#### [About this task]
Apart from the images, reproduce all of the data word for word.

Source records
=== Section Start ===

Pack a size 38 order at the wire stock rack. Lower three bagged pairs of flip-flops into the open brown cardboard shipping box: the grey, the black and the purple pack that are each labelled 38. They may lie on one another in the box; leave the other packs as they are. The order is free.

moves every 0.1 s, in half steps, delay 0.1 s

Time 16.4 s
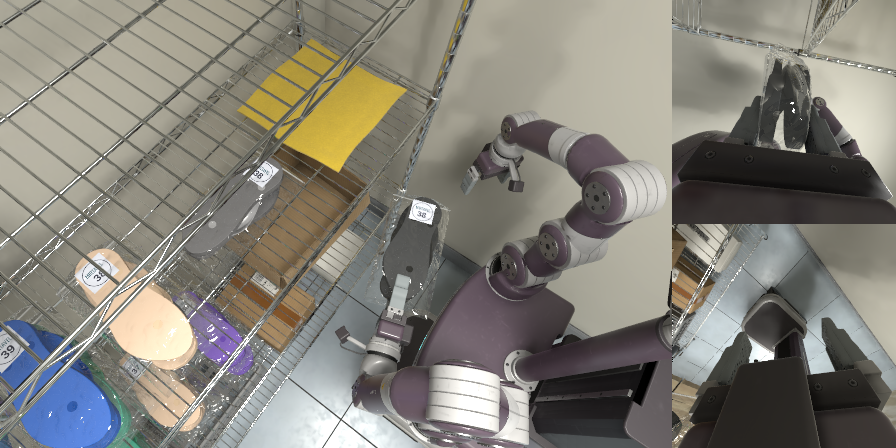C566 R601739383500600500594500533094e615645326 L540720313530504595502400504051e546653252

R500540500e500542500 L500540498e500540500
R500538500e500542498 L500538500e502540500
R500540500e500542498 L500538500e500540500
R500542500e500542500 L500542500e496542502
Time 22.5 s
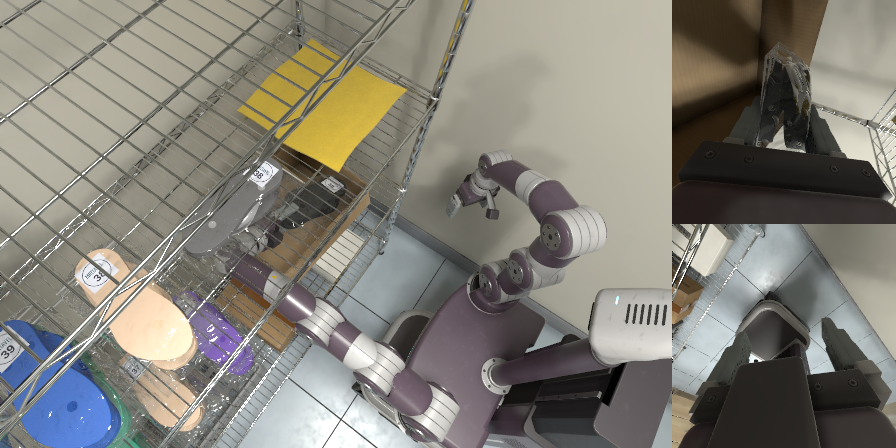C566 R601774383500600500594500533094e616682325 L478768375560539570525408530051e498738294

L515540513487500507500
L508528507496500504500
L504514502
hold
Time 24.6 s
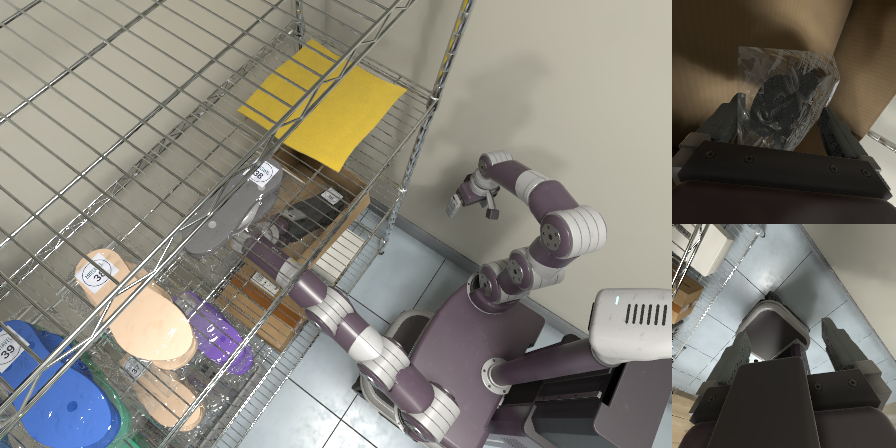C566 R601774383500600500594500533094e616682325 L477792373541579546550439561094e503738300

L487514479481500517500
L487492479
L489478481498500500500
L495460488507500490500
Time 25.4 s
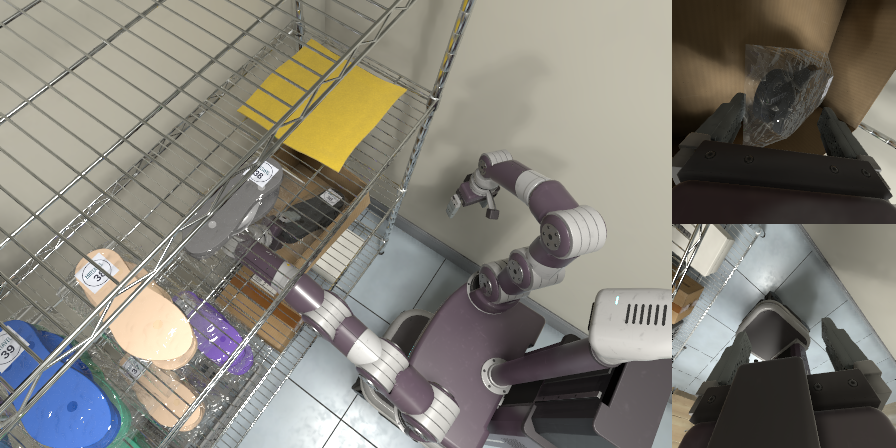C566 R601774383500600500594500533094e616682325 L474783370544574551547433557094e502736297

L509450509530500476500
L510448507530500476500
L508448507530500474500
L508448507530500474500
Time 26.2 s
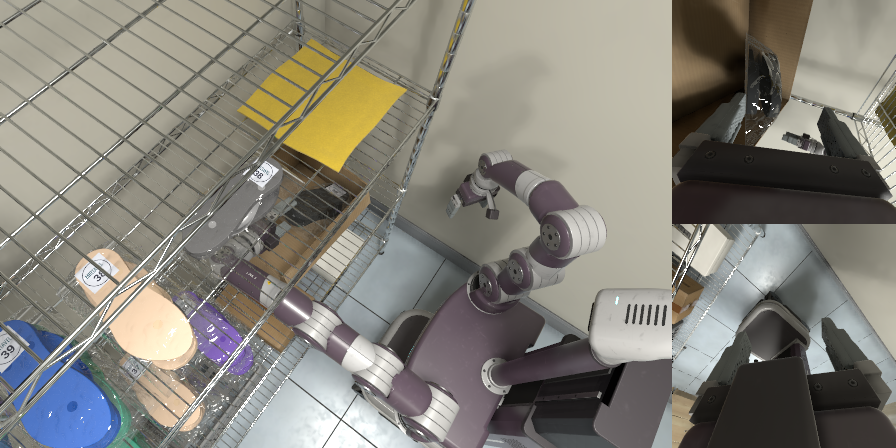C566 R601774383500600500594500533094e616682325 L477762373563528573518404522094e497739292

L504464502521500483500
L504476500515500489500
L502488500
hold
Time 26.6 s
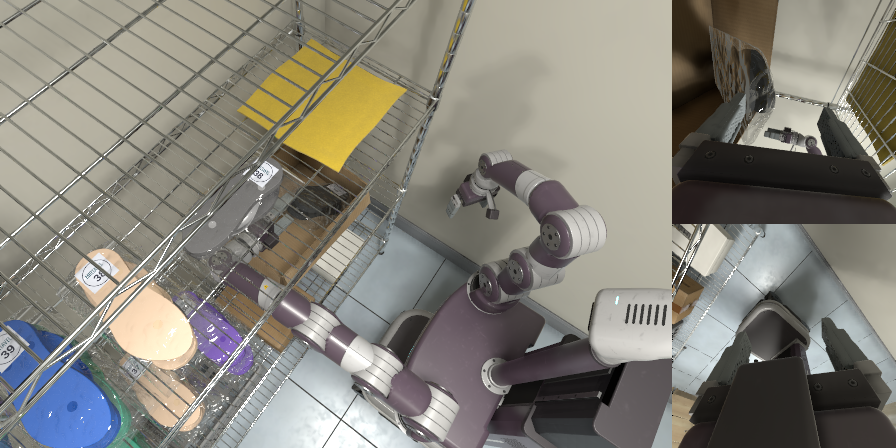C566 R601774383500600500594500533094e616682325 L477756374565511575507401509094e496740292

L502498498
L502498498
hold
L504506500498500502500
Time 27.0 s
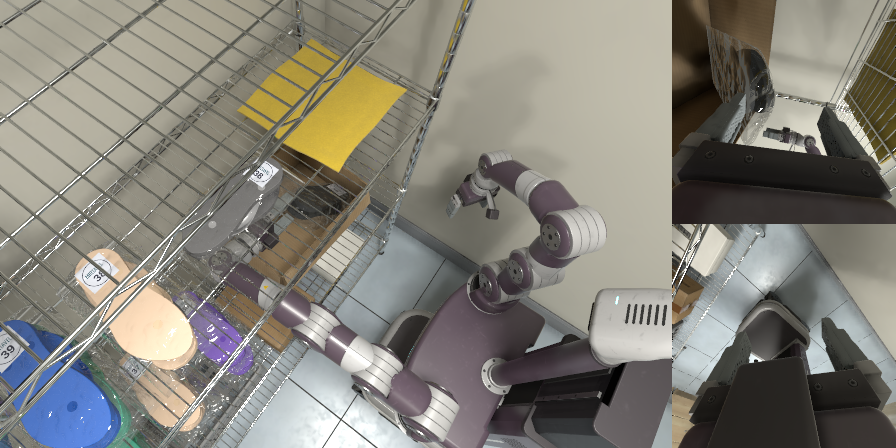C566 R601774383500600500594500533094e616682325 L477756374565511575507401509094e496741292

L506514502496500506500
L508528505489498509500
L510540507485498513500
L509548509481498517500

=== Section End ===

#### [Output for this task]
Pack a size 38 order at the wire stock rack. Lower three bagged pairs of flip-flops into the open brown cardboard shipping box: the grey, the black and the purple pack that are each labelled 38. They may lie on one another in the box; leave the other packs as they are. The order is free.

moves every 0.1 s, in half steps, delay 0.1 s

Time 16.4 s
C566 R601739383500600500594500533094e615645326 L540720313530504595502400504051e546653252

R500540500e500542500 L500540498e500540500
R500538500e500542498 L500538500e502540500
R500540500e500542498 L500538500e500540500
R500542500e500542500 L500542500e496542502
Time 22.5 s
C566 R601774383500600500594500533094e616682325 L478768375560539570525408530051e498738294

L515540513487500507500
L508528507496500504500
L504514502
hold
Time 24.6 s
C566 R601774383500600500594500533094e616682325 L477792373541579546550439561094e503738300

L487514479481500517500
L487492479
L489478481498500500500
L495460488507500490500
Time 25.4 s
C566 R601774383500600500594500533094e616682325 L474783370544574551547433557094e502736297

L509450509530500476500
L510448507530500476500
L508448507530500474500
L508448507530500474500
Time 26.2 s
C566 R601774383500600500594500533094e616682325 L477762373563528573518404522094e497739292

L504464502521500483500
L504476500515500489500
L502488500
hold
Time 26.6 s
C566 R601774383500600500594500533094e616682325 L477756374565511575507401509094e496740292

L502498498
L502498498
hold
L504506500498500502500
Time 27.0 s
C566 R601774383500600500594500533094e616682325 L477756374565511575507401509094e496741292

L506514502496500506500
L508528505489498509500
L510540507485498513500
L509548509481498517500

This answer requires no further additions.